Stride Rite's facility
The impetus for Stride Rite's center began when the chairman of the board read a newspaper story about a New York family that had a child in one day-care center and an elderly adult in another across town. His suggestion that it might make sense to combine child and elder care was followed by a feasibility study and a multiyear planning period, in which Stride Rite's Karen Leibold worked with Cambridge elder services agencies and Wheelock College to look at existing programs, evaluate community need, and anticipate staffing and budgeting requirements.
"I was a skeptic at first, but little by little, as I looked at the models for intergenerational activities, it seemed that this might be doable, at least in an academic sense," Leibold says.
Eventually the government-university-corporate task force determined that Cambridge could indeed use another adult day-care center, and that an intergenerational center would work. The center was envisioned as a social day-care program where the ideal adult candidate might be an 80- to 85-year-old woman who had moved to a new city to live with her children after her husband died and was lonely in a house where both parents worked and the children were in school most of the day.
The adult part of the center is staffed by recreational therapists, gerontologists and social workers. Elders enrolled in the program must be able to feed and dress themselves. The center is separately incorporated and funding comes from the Stride Rite Charitable Foundation and from center fees.

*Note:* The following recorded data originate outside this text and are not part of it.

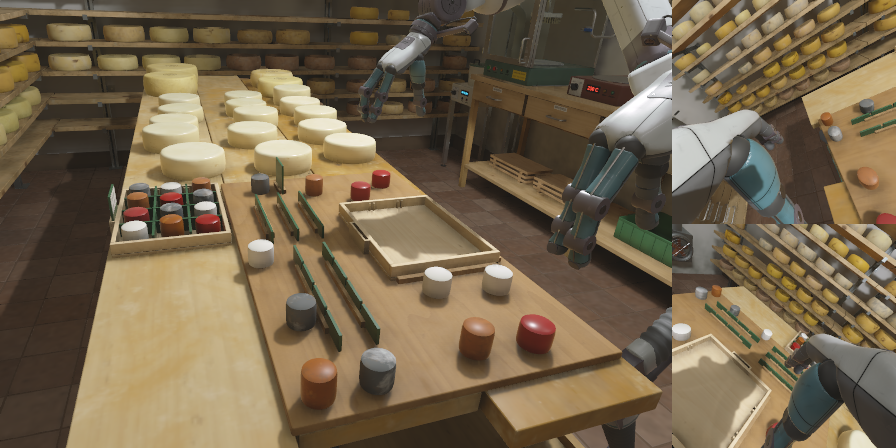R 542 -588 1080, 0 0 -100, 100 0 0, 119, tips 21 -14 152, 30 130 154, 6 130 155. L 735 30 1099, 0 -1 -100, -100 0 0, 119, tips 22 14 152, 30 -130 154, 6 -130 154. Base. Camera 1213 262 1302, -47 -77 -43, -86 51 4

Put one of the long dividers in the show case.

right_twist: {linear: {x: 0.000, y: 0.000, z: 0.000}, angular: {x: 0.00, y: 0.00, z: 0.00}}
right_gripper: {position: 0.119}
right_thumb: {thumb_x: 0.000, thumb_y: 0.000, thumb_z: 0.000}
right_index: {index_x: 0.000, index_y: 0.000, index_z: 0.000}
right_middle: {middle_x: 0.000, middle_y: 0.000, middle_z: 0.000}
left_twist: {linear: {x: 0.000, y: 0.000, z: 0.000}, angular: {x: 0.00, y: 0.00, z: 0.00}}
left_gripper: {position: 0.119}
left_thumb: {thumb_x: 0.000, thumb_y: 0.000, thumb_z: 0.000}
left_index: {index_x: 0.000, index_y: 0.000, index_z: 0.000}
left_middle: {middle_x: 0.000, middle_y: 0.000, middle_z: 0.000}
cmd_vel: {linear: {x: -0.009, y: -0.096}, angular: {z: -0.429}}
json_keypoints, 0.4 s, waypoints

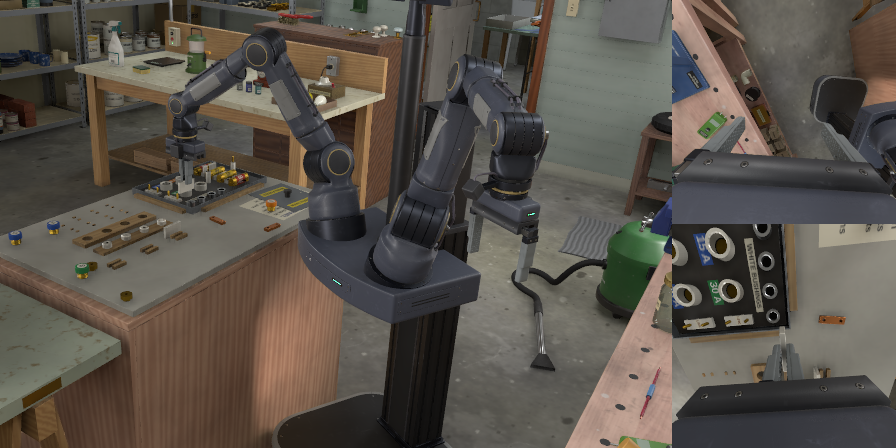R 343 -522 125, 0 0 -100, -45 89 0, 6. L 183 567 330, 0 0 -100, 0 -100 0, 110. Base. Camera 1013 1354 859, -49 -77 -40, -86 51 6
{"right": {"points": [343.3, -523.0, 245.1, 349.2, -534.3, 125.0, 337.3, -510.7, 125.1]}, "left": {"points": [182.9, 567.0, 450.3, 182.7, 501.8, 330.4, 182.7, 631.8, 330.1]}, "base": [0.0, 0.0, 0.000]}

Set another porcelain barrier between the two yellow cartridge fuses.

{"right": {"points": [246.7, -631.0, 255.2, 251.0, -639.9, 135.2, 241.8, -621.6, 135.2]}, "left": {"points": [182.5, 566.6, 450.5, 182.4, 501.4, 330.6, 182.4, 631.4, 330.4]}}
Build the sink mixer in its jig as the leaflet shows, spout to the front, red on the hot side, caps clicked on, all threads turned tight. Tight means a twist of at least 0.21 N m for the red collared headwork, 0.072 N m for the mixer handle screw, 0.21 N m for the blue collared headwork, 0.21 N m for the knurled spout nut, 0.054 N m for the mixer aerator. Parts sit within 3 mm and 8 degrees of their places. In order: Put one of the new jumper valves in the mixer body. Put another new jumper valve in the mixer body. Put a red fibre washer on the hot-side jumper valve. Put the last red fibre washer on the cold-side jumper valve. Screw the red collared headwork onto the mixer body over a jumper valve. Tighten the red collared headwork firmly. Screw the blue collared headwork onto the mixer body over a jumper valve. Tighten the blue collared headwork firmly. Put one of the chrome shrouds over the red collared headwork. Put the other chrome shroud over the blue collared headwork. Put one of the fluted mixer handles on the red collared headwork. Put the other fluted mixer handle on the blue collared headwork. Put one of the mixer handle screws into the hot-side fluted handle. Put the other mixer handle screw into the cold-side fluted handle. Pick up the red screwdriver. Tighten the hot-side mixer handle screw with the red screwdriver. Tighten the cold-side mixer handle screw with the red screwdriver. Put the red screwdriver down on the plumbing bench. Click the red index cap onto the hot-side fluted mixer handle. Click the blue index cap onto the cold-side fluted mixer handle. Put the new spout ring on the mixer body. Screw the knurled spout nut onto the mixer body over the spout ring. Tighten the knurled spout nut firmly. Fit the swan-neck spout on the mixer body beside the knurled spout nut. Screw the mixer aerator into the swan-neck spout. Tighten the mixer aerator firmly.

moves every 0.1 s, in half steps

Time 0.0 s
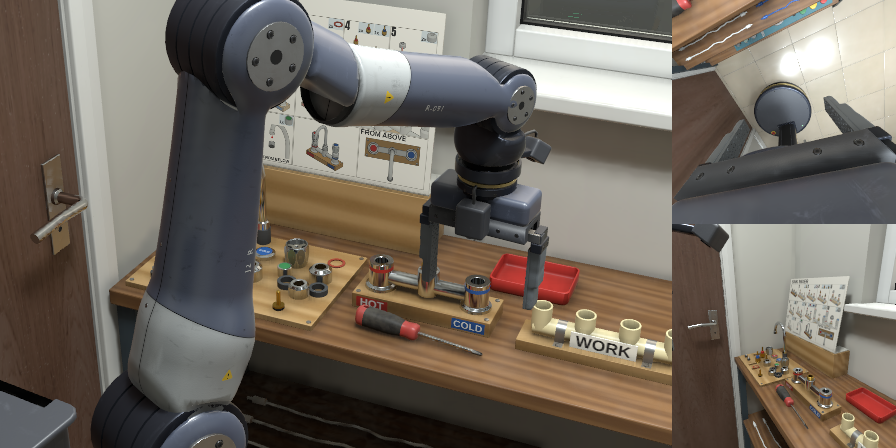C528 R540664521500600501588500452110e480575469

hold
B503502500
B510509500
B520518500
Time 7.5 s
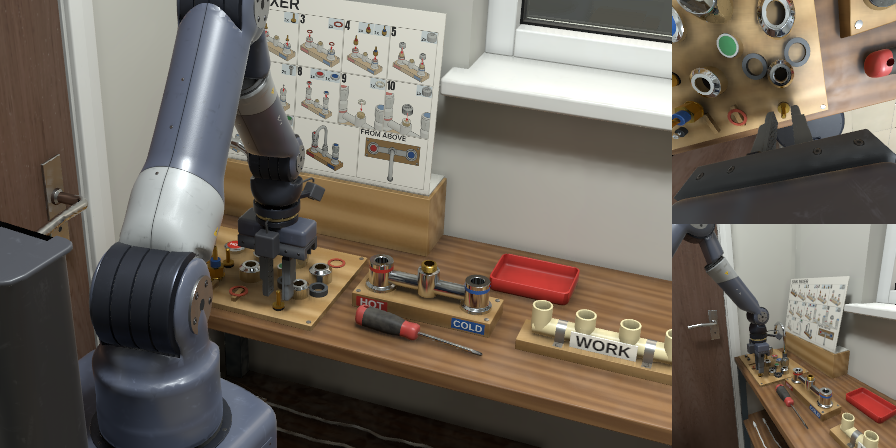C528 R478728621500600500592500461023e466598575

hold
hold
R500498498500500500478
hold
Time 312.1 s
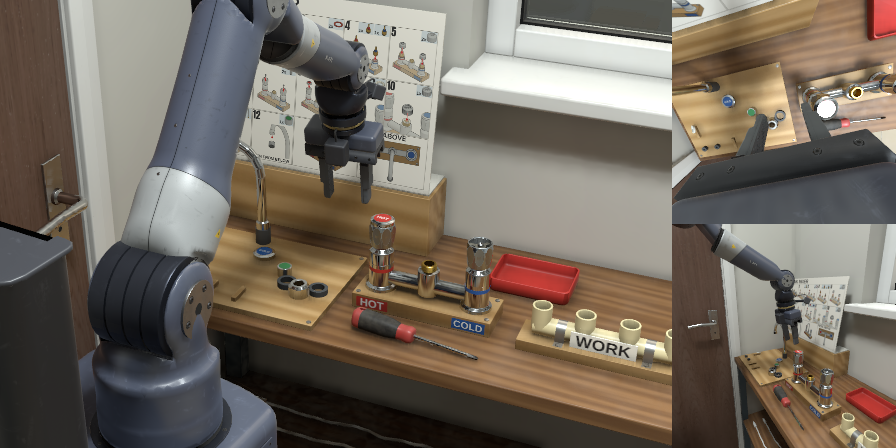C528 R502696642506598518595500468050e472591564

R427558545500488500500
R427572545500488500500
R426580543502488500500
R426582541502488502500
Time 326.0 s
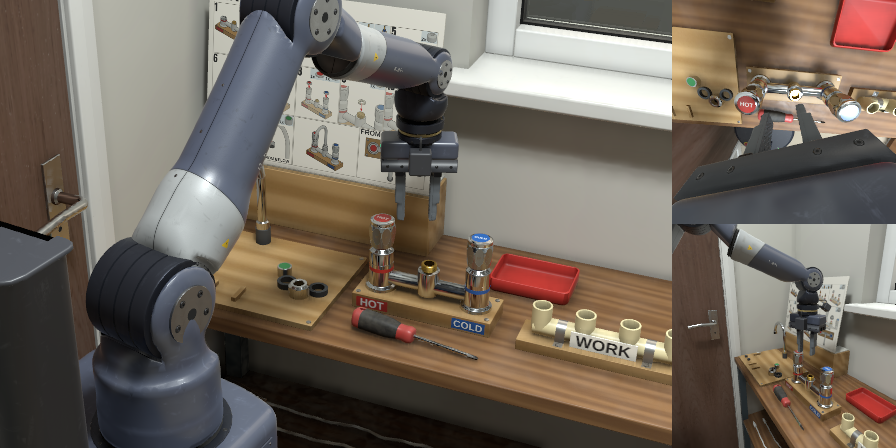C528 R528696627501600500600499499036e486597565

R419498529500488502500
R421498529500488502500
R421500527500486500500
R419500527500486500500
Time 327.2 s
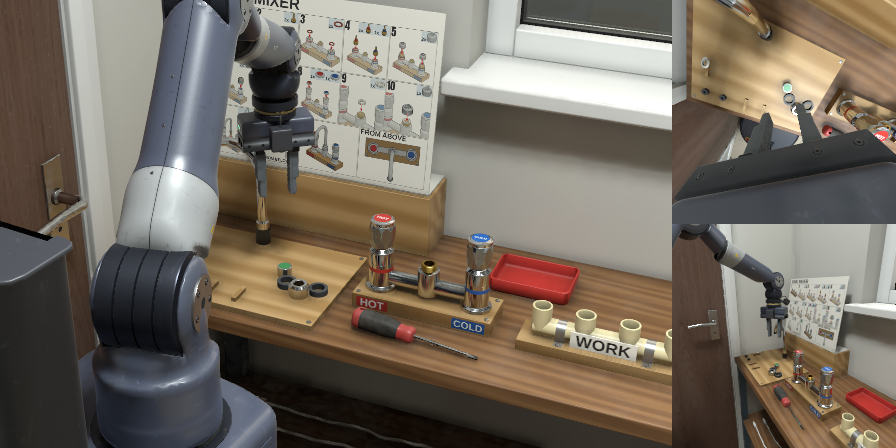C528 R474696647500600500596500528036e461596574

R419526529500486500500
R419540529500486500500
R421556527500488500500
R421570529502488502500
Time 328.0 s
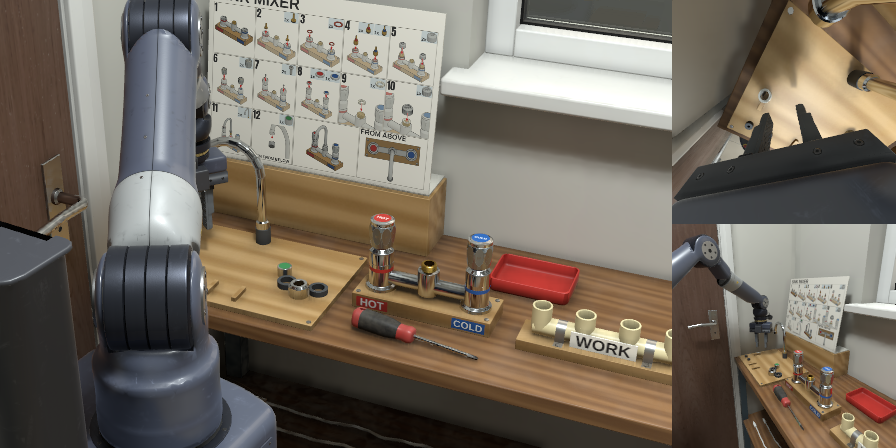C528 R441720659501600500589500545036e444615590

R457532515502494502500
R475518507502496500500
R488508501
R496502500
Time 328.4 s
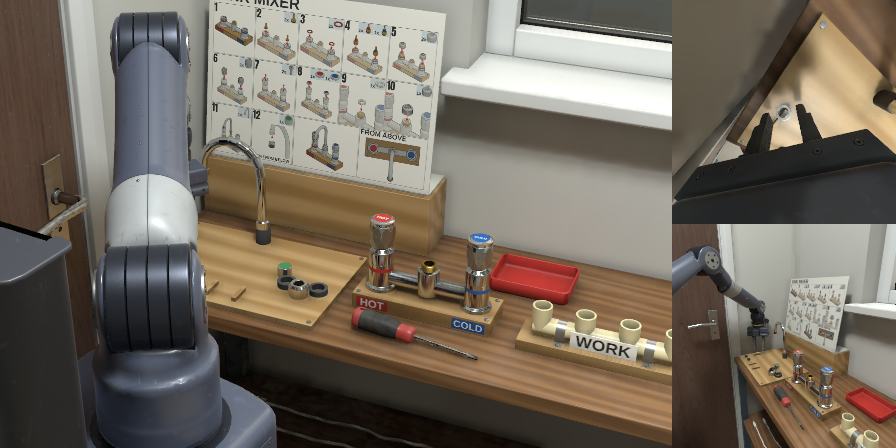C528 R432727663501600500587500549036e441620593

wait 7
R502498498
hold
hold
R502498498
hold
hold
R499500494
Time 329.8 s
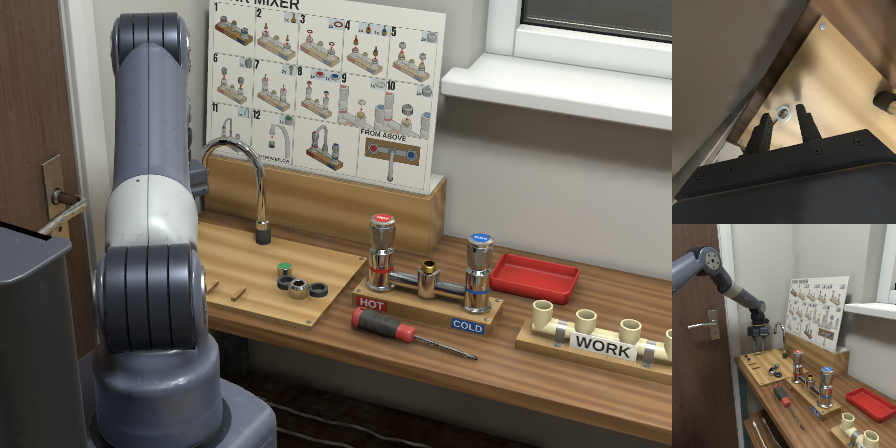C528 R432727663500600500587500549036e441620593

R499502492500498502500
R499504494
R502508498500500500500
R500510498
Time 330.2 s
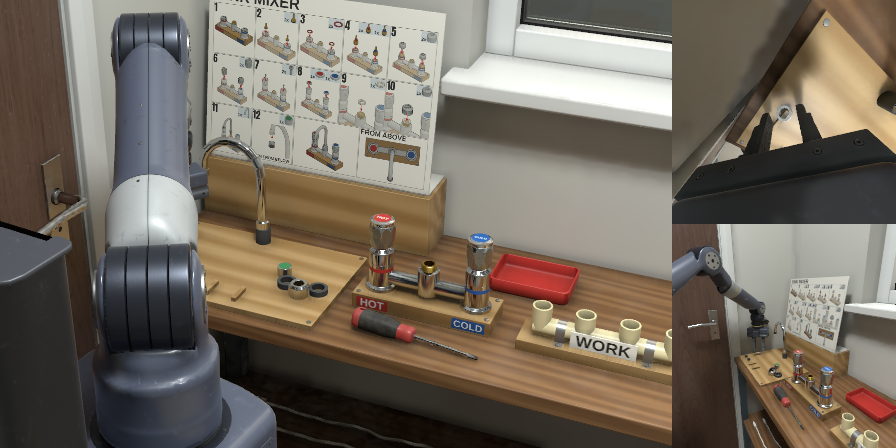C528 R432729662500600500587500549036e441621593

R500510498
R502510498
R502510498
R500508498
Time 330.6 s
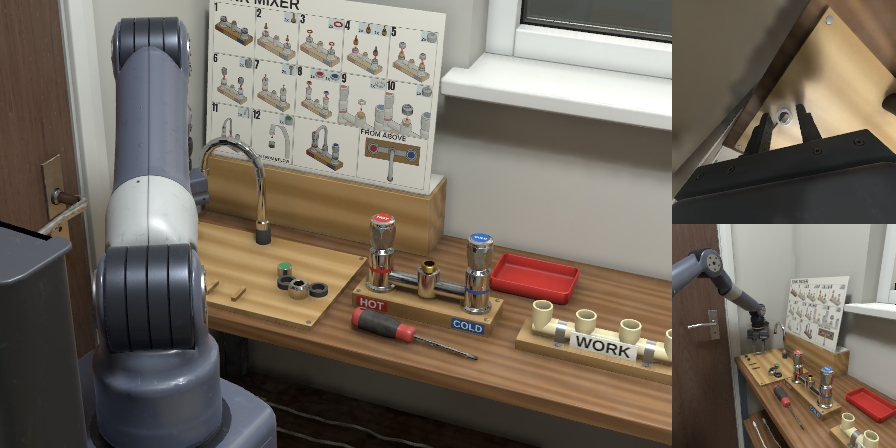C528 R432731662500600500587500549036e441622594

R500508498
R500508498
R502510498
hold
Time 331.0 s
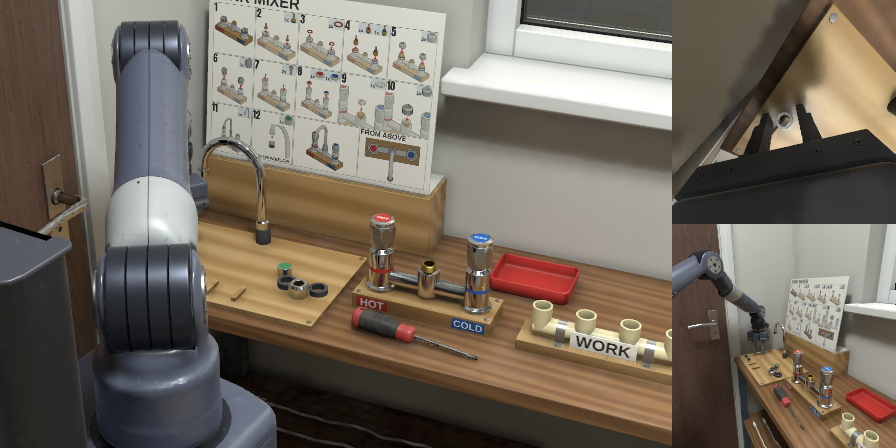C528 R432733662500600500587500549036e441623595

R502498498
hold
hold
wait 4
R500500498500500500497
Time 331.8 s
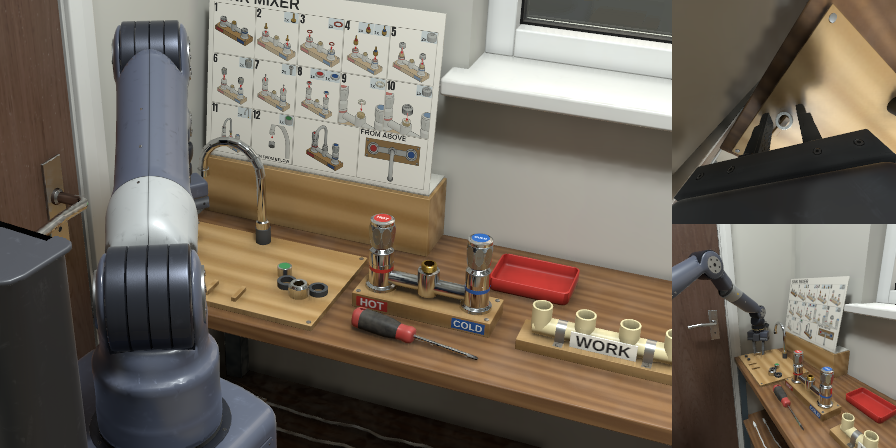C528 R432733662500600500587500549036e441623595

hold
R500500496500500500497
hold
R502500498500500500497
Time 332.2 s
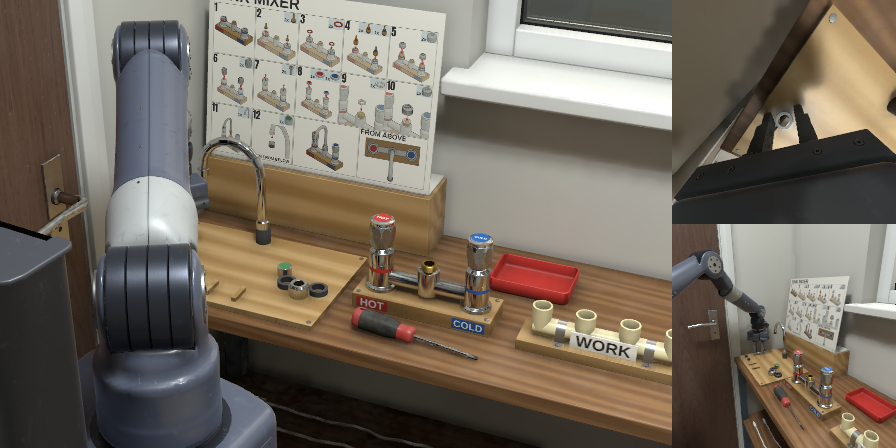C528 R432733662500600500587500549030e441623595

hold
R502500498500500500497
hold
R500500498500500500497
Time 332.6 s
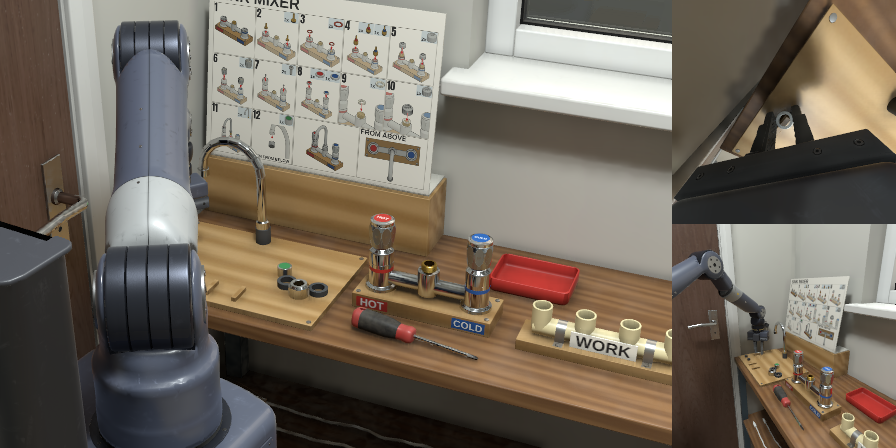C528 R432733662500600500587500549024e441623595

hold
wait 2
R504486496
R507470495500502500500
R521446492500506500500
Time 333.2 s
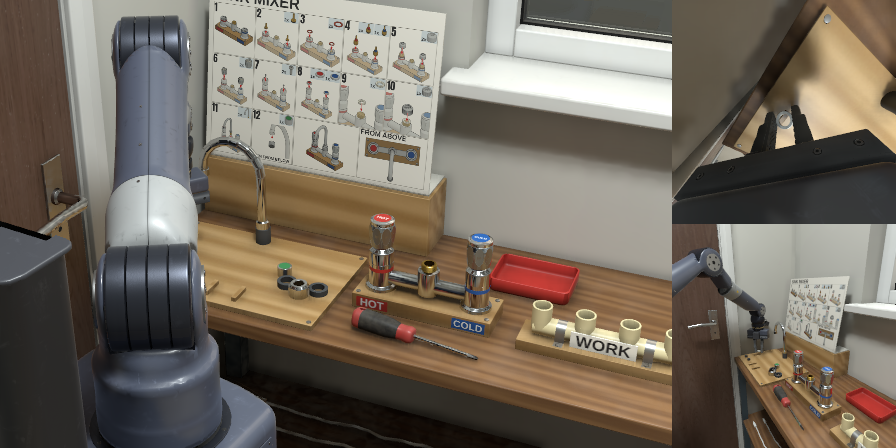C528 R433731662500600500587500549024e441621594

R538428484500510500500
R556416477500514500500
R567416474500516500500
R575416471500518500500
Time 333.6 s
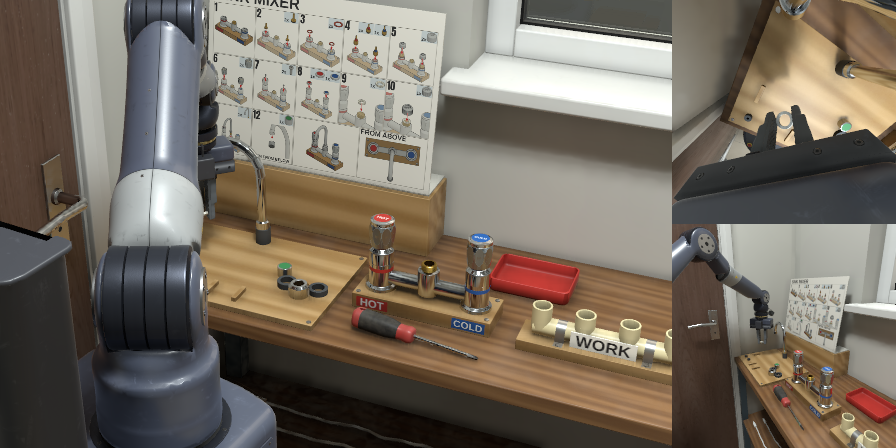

Currently, 30 elders are enrolled, but they don't come every day. Average attendance is 20. Elders share a building with the child-care program for 55 youngsters--half of the children are from the community and half are children of employees.
"There is a great deal of informal interaction, as well as planned activities," Leibold says. "The two groups meet in the one common entrance and they eat their meals together. We've put in adjusted seating so those elders who want to eat with children can."
The 55 children interact with elders through planned activities such as reading stories or baking projects. One man at the center who doesn't speak English often paints with some of the children.
"But it's a mistake to think they are together all day long," she says. One day the two-year-olds will have planned activities that those elders who wish can join; the next day three-year-olds, and the next day four-year-olds. Some elders won't participate; it just depends on the individual's needs.
"It's a tremendous benefit to have the kids around. Elders need to be needed and valued, and kids learn that when they reach old age, they can live with value and dignity," Leibold believes.
"Because extended families aren't as close together as they've been in the past, intergenerational arrangements present some nice opportunities for both groups," says Marilyn Johnson, an educational specialist with Bright Horizons child-care services, which has some intergenerational programs. "The children get to know people who might be different from those in their immediate world, and adults react to children with a liveliness that might not have been there before."
Lancaster Labs' center
Lancaster Labs started its elder-care program to fulfill a need in the community and to provide a place for the relatives of employees. Lancaster was able to learn from studying the Stride Rite model. Lancaster's Miller says originally the company had not wanted to form a 501(c)(3) program, which gives the center nonprofit status, but found that the financial advantages were considerable. Without 501(c)(3) status, the center would not qualify for public funds, which help many community residents afford the $30 a day it costs to place an adult there.